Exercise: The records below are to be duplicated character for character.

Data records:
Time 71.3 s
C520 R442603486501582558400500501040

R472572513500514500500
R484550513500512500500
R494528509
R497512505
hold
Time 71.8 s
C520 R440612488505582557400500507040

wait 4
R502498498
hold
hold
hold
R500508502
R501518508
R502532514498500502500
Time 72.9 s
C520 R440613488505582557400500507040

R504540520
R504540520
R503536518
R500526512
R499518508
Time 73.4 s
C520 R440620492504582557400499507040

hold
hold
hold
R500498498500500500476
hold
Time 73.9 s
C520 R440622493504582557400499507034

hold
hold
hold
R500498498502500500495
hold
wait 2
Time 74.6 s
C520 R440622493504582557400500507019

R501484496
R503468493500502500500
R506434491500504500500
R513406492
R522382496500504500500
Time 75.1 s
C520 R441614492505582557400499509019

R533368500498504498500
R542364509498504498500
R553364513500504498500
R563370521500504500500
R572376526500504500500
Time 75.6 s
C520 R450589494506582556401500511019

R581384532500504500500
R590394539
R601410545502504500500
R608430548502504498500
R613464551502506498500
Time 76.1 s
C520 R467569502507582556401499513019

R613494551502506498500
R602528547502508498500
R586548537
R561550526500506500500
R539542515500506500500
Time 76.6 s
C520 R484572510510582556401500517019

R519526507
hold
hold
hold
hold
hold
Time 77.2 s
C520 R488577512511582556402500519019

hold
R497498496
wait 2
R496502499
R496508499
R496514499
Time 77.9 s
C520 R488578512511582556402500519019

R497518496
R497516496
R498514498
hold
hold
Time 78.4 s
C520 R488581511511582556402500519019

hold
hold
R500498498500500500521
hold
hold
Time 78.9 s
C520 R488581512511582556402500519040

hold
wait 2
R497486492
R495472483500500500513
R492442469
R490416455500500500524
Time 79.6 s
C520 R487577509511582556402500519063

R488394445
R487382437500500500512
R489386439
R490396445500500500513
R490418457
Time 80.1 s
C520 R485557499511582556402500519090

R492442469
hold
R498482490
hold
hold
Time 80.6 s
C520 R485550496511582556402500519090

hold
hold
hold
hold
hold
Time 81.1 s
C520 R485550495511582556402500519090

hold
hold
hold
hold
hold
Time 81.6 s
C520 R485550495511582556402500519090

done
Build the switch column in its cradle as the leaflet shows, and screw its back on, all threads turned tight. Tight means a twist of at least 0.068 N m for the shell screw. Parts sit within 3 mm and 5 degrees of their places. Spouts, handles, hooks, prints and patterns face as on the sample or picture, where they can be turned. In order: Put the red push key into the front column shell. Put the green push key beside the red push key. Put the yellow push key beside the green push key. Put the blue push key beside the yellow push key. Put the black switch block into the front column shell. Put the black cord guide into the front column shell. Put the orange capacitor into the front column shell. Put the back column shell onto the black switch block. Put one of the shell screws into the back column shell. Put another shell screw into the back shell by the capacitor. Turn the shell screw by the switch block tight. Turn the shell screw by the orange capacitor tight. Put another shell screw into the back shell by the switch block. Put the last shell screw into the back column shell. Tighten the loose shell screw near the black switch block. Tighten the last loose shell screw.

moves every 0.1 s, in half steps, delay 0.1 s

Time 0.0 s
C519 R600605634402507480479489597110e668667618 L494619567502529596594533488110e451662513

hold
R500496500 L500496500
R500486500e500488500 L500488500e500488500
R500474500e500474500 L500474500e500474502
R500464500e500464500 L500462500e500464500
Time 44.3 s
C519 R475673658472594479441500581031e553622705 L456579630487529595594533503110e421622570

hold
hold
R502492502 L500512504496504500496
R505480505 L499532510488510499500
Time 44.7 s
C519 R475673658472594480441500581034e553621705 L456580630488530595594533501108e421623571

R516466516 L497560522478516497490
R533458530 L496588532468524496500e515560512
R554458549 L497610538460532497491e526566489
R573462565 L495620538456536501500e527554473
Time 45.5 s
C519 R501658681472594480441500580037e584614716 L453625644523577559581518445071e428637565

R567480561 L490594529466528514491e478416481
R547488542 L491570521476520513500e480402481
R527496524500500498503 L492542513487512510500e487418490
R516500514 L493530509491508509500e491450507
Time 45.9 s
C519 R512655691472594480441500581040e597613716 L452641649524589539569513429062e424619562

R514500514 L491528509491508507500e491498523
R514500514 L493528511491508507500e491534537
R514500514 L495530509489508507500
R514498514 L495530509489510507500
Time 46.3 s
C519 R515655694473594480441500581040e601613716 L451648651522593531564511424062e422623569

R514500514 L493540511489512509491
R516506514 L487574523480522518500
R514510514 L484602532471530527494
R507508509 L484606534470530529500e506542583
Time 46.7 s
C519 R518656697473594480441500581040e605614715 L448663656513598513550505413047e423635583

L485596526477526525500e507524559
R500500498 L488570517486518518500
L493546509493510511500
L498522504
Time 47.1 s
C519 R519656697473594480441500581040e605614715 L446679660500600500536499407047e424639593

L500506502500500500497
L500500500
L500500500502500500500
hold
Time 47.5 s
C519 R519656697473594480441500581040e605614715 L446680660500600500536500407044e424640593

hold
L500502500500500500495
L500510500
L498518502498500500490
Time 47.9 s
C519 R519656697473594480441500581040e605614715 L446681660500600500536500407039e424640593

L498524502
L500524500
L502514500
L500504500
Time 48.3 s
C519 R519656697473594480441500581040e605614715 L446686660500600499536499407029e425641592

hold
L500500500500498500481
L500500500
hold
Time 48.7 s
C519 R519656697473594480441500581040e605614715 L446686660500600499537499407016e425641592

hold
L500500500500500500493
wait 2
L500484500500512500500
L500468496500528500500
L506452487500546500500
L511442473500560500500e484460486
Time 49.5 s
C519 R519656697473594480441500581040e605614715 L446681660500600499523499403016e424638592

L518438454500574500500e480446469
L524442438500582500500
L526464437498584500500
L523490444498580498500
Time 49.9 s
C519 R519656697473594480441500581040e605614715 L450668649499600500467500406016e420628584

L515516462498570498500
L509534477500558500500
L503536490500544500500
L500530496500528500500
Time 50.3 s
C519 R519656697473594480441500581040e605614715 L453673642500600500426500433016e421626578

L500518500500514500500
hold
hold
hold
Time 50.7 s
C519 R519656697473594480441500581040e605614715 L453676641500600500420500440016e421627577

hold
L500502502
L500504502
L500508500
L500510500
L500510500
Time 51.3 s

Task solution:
Time 71.3 s
C520 R442603486501582558400500501040

R472572513500514500500
R484550513500512500500
R494528509
R497512505
hold
Time 71.8 s
C520 R440612488505582557400500507040

wait 4
R502498498
hold
hold
hold
R500508502
R501518508
R502532514498500502500
Time 72.9 s
C520 R440613488505582557400500507040

R504540520
R504540520
R503536518
R500526512
R499518508
Time 73.4 s
C520 R440620492504582557400499507040

hold
hold
hold
R500498498500500500476
hold
Time 73.9 s
C520 R440622493504582557400499507034

hold
hold
hold
R500498498502500500495
hold
wait 2
Time 74.6 s
C520 R440622493504582557400500507019

R501484496
R503468493500502500500
R506434491500504500500
R513406492
R522382496500504500500
Time 75.1 s
C520 R441614492505582557400499509019

R533368500498504498500
R542364509498504498500
R553364513500504498500
R563370521500504500500
R572376526500504500500
Time 75.6 s
C520 R450589494506582556401500511019

R581384532500504500500
R590394539
R601410545502504500500
R608430548502504498500
R613464551502506498500
Time 76.1 s
C520 R467569502507582556401499513019

R613494551502506498500
R602528547502508498500
R586548537
R561550526500506500500
R539542515500506500500
Time 76.6 s
C520 R484572510510582556401500517019

R519526507
hold
hold
hold
hold
hold
Time 77.2 s
C520 R488577512511582556402500519019

hold
R497498496
wait 2
R496502499
R496508499
R496514499
Time 77.9 s
C520 R488578512511582556402500519019

R497518496
R497516496
R498514498
hold
hold
Time 78.4 s
C520 R488581511511582556402500519019

hold
hold
R500498498500500500521
hold
hold
Time 78.9 s
C520 R488581512511582556402500519040

hold
wait 2
R497486492
R495472483500500500513
R492442469
R490416455500500500524
Time 79.6 s
C520 R487577509511582556402500519063

R488394445
R487382437500500500512
R489386439
R490396445500500500513
R490418457
Time 80.1 s
C520 R485557499511582556402500519090

R492442469
hold
R498482490
hold
hold
Time 80.6 s
C520 R485550496511582556402500519090

hold
hold
hold
hold
hold
Time 81.1 s
C520 R485550495511582556402500519090

hold
hold
hold
hold
hold
Time 81.6 s
C520 R485550495511582556402500519090

done
Build the switch column in its cradle as the leaflet shows, and screw its back on, all threads turned tight. Tight means a twist of at least 0.068 N m for the shell screw. Parts sit within 3 mm and 5 degrees of their places. Spouts, handles, hooks, prints and patterns face as on the sample or picture, where they can be turned. In order: Put the red push key into the front column shell. Put the green push key beside the red push key. Put the yellow push key beside the green push key. Put the blue push key beside the yellow push key. Put the black switch block into the front column shell. Put the black cord guide into the front column shell. Put the orange capacitor into the front column shell. Put the back column shell onto the black switch block. Put one of the shell screws into the back column shell. Put another shell screw into the back shell by the capacitor. Turn the shell screw by the switch block tight. Turn the shell screw by the orange capacitor tight. Put another shell screw into the back shell by the switch block. Put the last shell screw into the back column shell. Tighten the loose shell screw near the black switch block. Tighten the last loose shell screw.

moves every 0.1 s, in half steps, delay 0.1 s

Time 0.0 s
C519 R600605634402507480479489597110e668667618 L494619567502529596594533488110e451662513

hold
R500496500 L500496500
R500486500e500488500 L500488500e500488500
R500474500e500474500 L500474500e500474502
R500464500e500464500 L500462500e500464500
Time 44.3 s
C519 R475673658472594479441500581031e553622705 L456579630487529595594533503110e421622570

hold
hold
R502492502 L500512504496504500496
R505480505 L499532510488510499500
Time 44.7 s
C519 R475673658472594480441500581034e553621705 L456580630488530595594533501108e421623571

R516466516 L497560522478516497490
R533458530 L496588532468524496500e515560512
R554458549 L497610538460532497491e526566489
R573462565 L495620538456536501500e527554473
Time 45.5 s
C519 R501658681472594480441500580037e584614716 L453625644523577559581518445071e428637565

R567480561 L490594529466528514491e478416481
R547488542 L491570521476520513500e480402481
R527496524500500498503 L492542513487512510500e487418490
R516500514 L493530509491508509500e491450507
Time 45.9 s
C519 R512655691472594480441500581040e597613716 L452641649524589539569513429062e424619562

R514500514 L491528509491508507500e491498523
R514500514 L493528511491508507500e491534537
R514500514 L495530509489508507500
R514498514 L495530509489510507500
Time 46.3 s
C519 R515655694473594480441500581040e601613716 L451648651522593531564511424062e422623569

R514500514 L493540511489512509491
R516506514 L487574523480522518500
R514510514 L484602532471530527494
R507508509 L484606534470530529500e506542583
Time 46.7 s
C519 R518656697473594480441500581040e605614715 L448663656513598513550505413047e423635583

L485596526477526525500e507524559
R500500498 L488570517486518518500
L493546509493510511500
L498522504
Time 47.1 s
C519 R519656697473594480441500581040e605614715 L446679660500600500536499407047e424639593

L500506502500500500497
L500500500
L500500500502500500500
hold
Time 47.5 s
C519 R519656697473594480441500581040e605614715 L446680660500600500536500407044e424640593

hold
L500502500500500500495
L500510500
L498518502498500500490
Time 47.9 s
C519 R519656697473594480441500581040e605614715 L446681660500600500536500407039e424640593

L498524502
L500524500
L502514500
L500504500
Time 48.3 s
C519 R519656697473594480441500581040e605614715 L446686660500600499536499407029e425641592

hold
L500500500500498500481
L500500500
hold
Time 48.7 s
C519 R519656697473594480441500581040e605614715 L446686660500600499537499407016e425641592

hold
L500500500500500500493
wait 2
L500484500500512500500
L500468496500528500500
L506452487500546500500
L511442473500560500500e484460486
Time 49.5 s
C519 R519656697473594480441500581040e605614715 L446681660500600499523499403016e424638592

L518438454500574500500e480446469
L524442438500582500500
L526464437498584500500
L523490444498580498500
Time 49.9 s
C519 R519656697473594480441500581040e605614715 L450668649499600500467500406016e420628584

L515516462498570498500
L509534477500558500500
L503536490500544500500
L500530496500528500500
Time 50.3 s
C519 R519656697473594480441500581040e605614715 L453673642500600500426500433016e421626578

L500518500500514500500
hold
hold
hold
Time 50.7 s
C519 R519656697473594480441500581040e605614715 L453676641500600500420500440016e421627577

hold
L500502502
L500504502
L500508500
L500510500
L500510500
Time 51.3 s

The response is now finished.